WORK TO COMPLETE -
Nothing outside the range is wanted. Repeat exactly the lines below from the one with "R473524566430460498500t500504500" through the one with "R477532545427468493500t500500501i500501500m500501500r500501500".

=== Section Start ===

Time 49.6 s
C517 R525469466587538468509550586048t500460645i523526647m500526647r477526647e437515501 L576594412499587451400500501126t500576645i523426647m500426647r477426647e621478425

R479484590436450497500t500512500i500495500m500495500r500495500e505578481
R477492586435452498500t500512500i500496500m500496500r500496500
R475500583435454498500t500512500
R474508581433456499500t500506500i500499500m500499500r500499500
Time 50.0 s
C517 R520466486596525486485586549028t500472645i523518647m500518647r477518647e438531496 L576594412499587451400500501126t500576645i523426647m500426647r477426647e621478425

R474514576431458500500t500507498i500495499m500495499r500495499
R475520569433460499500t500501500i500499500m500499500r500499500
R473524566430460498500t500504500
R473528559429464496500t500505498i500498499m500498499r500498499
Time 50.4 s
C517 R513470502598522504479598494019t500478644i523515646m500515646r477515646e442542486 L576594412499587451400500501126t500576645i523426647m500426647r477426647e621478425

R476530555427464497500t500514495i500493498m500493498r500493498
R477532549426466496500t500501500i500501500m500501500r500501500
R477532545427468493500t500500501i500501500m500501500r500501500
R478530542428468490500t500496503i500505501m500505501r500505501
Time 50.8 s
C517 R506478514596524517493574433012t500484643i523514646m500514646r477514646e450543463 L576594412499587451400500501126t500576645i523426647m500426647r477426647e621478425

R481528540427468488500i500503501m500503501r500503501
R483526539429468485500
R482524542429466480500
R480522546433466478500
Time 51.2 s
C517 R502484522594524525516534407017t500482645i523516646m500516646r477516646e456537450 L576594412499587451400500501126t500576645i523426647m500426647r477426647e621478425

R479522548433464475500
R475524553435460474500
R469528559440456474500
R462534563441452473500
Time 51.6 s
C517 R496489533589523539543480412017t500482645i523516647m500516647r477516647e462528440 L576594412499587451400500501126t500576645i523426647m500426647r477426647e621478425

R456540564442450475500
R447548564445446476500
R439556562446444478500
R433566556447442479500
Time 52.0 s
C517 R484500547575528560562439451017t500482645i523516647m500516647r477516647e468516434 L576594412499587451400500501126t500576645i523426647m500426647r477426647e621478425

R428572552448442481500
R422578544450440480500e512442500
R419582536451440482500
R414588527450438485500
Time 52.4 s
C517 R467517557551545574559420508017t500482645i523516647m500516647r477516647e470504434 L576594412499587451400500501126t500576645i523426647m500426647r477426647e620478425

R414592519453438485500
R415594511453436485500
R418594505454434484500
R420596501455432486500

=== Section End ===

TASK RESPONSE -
R473524566430460498500t500504500
R473528559429464496500t500505498i500498499m500498499r500498499
Time 50.4 s
C517 R513470502598522504479598494019t500478644i523515646m500515646r477515646e442542486 L576594412499587451400500501126t500576645i523426647m500426647r477426647e621478425

R476530555427464497500t500514495i500493498m500493498r500493498
R477532549426466496500t500501500i500501500m500501500r500501500
R477532545427468493500t500500501i500501500m500501500r500501500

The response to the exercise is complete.